Now we can go back to our earlier example and implement the composition of toUpper and toWords using this new template:

Writer<vector<string>> process(string s) {
   return compose<string, string, vector<string>>(toUpper, toWords)(s);
}

There is still a lot of noise with the passing of types to the compose template. This can be avoided as long as you have a C++14-compliant compiler that supports generalized lambda functions with return type deduction (credit for this code goes to Eric Niebler):

auto const compose = [](auto m1, auto m2) {
    return [m1, m2](auto x) {
        auto p1 = m1(x);
        auto p2 = m2(p1.first);
        return make_pair(p2.first, p1.second + p2.second);
    };
};

In this new definition, the implementation of process simplifies to:

Writer<vector<string>> process(string s){
   return compose(toUpper, toWords)(s);
}

But we are not finished yet. We have defined composition in our new category, but what are the identity morphisms? These are not our regular identity functions! They have to be morphisms from type A back to type A, which means they are embellished functions of the form:

Writer<A> identity(A);

They have to behave like units with respect to composition. If you look at our definition of composition, you’ll see that an identity morphism should pass its argument without change, and only contribute an empty string to the log:

template<class A>
Writer<A> identity(A x) {
    return make_pair(x, "");
}

You can easily convince yourself that the category we have just defined is indeed a legitimate category. In particular, our composition is trivially associative. If you follow what’s happening with the first component of each pair, it’s just a regular function composition, which is associative. The second components are being concatenated, and concatenation is also associative.

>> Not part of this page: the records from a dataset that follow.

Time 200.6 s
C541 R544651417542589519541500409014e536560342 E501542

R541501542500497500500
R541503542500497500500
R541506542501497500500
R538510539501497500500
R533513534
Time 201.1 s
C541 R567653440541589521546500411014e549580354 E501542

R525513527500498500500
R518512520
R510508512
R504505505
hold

An astute reader may notice that it would be easy to generalize this construction to any monoid, not just the string monoid. We would use mappend inside compose and mempty inside identity (in place of + and ""). There really is no reason to limit ourselves to logging just strings. A good library writer should be able to identify the bare minimum of constraints that make the library work — here the logging library’s only requirement is that the log have monoidal properties.

Writer in Haskell

The same thing in Haskell is a little more terse, and we also get a lot more help from the compiler. Let’s start by defining the Writer type:

type Writer a = (a, String)

Here I’m just defining a type alias, an equivalent of a typedef (or using) in C++. The type Writer is parameterized by a type variable a and is equivalent to a pair of a and String. The syntax for pairs is minimal: just two items in parentheses, separated by a comma.

Our morphisms are functions from an arbitrary type to some Writer type:

a -> Writer b

We’ll declare the composition as a funny infix operator, sometimes called the “fish”:

(>=>) :: (a -> Writer b) -> (b -> Writer c) -> (a -> Writer c)

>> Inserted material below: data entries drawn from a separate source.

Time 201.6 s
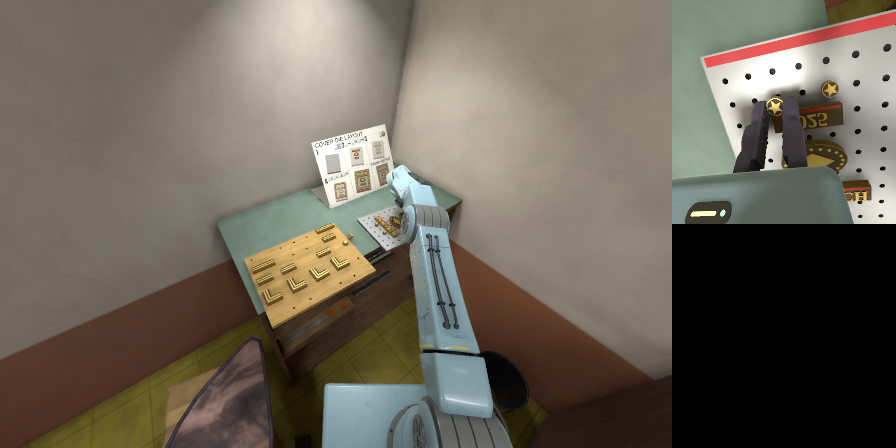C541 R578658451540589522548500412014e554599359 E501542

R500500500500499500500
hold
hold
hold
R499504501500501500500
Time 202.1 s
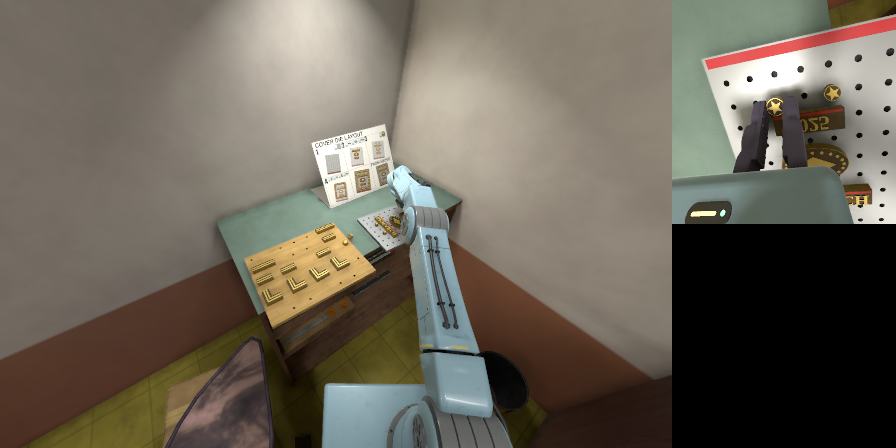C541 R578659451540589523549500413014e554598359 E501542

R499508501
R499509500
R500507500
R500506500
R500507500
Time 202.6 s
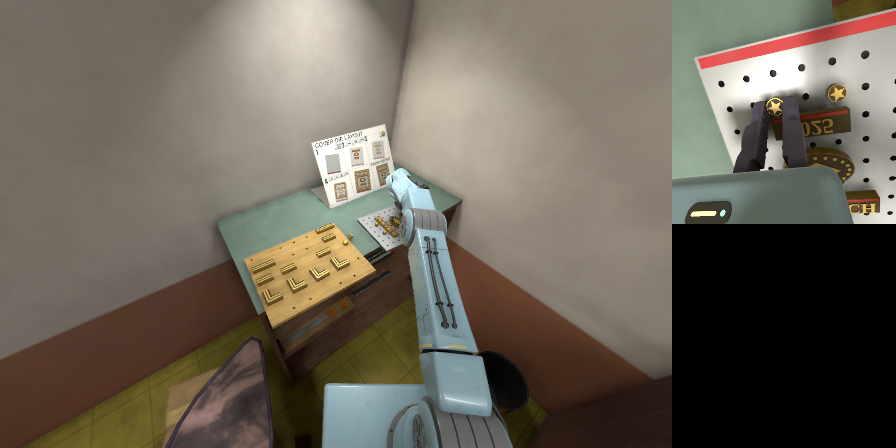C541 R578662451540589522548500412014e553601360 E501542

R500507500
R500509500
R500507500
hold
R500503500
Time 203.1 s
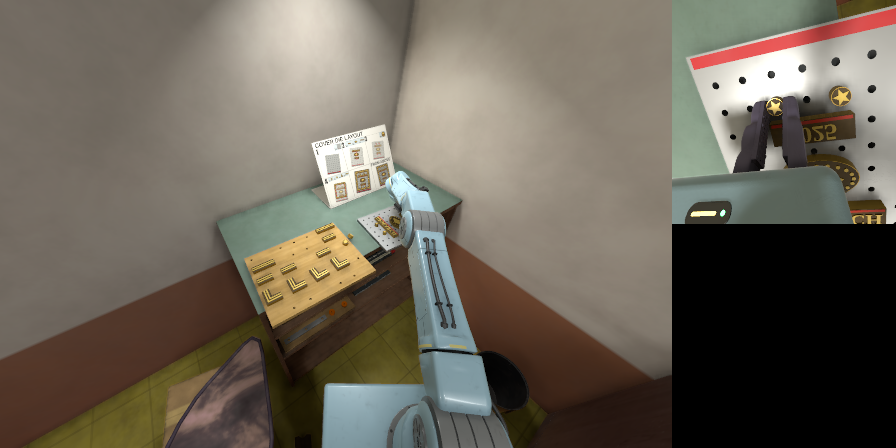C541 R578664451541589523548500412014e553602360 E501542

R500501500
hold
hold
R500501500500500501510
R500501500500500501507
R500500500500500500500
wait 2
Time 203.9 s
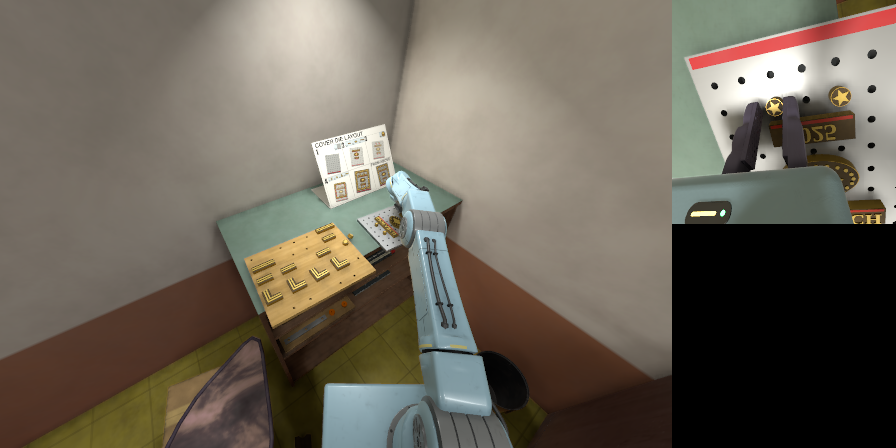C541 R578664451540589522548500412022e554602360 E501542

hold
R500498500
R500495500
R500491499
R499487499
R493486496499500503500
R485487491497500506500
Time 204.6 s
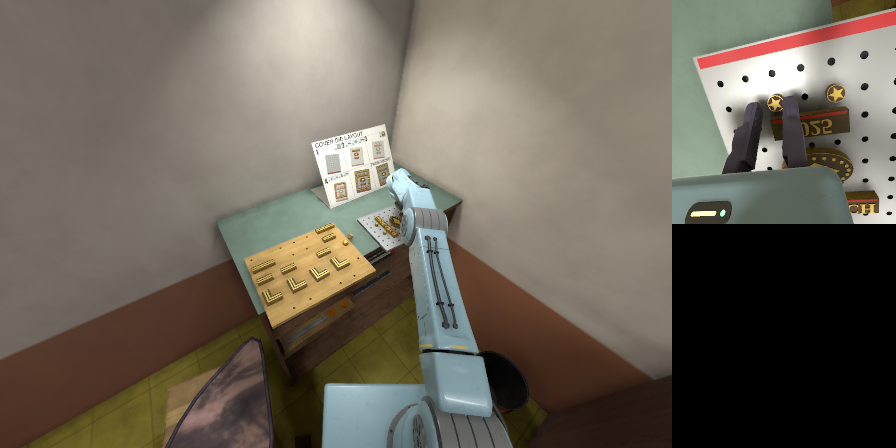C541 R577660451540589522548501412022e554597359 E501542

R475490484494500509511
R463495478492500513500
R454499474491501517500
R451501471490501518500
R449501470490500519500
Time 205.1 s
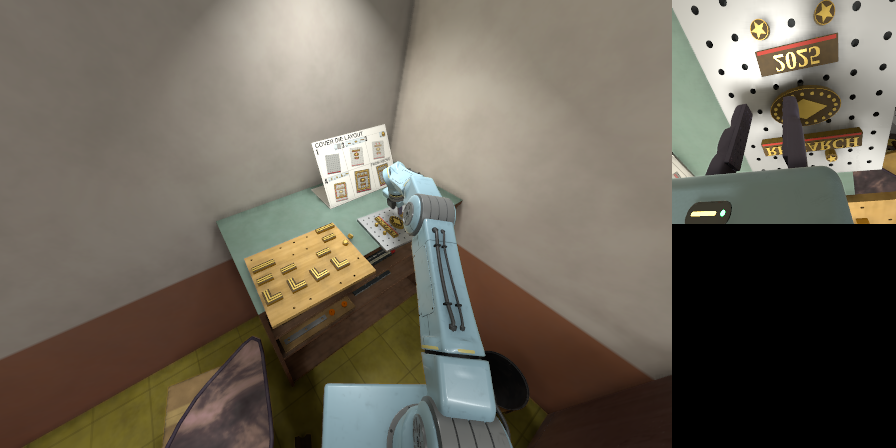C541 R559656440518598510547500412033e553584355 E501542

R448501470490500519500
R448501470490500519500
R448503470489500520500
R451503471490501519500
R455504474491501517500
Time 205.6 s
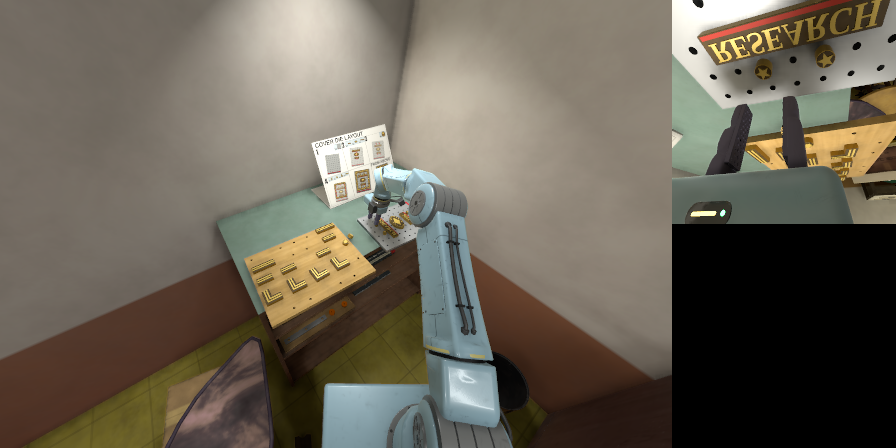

It’s a function of two arguments, each being a function on its own, and returning a function. The first argument is of the type (a->Writer b), the second is (b->Writer c), and the result is (a->Writer c).

Here’s the definition of this infix operator — the two arguments m1 and m2 appearing on either side of the fishy symbol:

m1 >=> m2 = \x -> 
    let (y, s1) = m1 x
        (z, s2) = m2 y
    in (z, s1 ++ s2)

The result is a lambda function of one argument x. The lambda is written as a backslash — think of it as the Greek letter λ with an amputated leg.

The let expression lets you declare auxiliary variables. Here the result of the call to m1 is pattern matched to a pair of variables (y, s1); and the result of the call to m2, with the argument y from the first pattern, is matched to (z, s2).

It is common in Haskell to pattern match pairs, rather than use accessors, as we did in C++. Other than that there is a pretty straightforward correspondence between the two implementations.

The overall value of the let expression is specified in its in clause: here it’s a pair whose first component is z and the second component is the concatenation of two strings, s1++s2.

I will also define the identity morphism for our category, but for reasons that will become clear much later, I will call it return.

return :: a -> Writer a
return x = (x, "")

For completeness, let’s have the Haskell versions of the embellished functions upCase and toWords:

upCase :: String -> Writer String
upCase s = (map toUpper s, "upCase ")
toWords :: String -> Writer [String]
toWords s = (words s, "toWords ")

The function map corresponds to the C++ transform. It applies the character function toUpper to the string s. The auxiliary function words is defined in the standard Prelude library.

Finally, the composition of the two functions is accomplished with the help of the fish operator:

process :: String -> Writer [String]
process = upCase >=> toWords

Kleisli Categories

You might have guessed that I haven’t invented this category on the spot. It’s an example of the so called Kleisli category — a category based on a monad. We are not ready to discuss monads yet, but I wanted to give you a taste of what they can do. For our limited purposes, a Kleisli category has, as objects, the types of the underlying programming language. Morphisms from type A to type B are functions that go from A to a type derived from B using the particular embellishment. Each Kleisli category defines its own way of composing such morphisms, as well as the identity morphisms with respect to that composition. (Later we’ll see that the imprecise term “embellishment” corresponds to the notion of an endofunctor in a category.)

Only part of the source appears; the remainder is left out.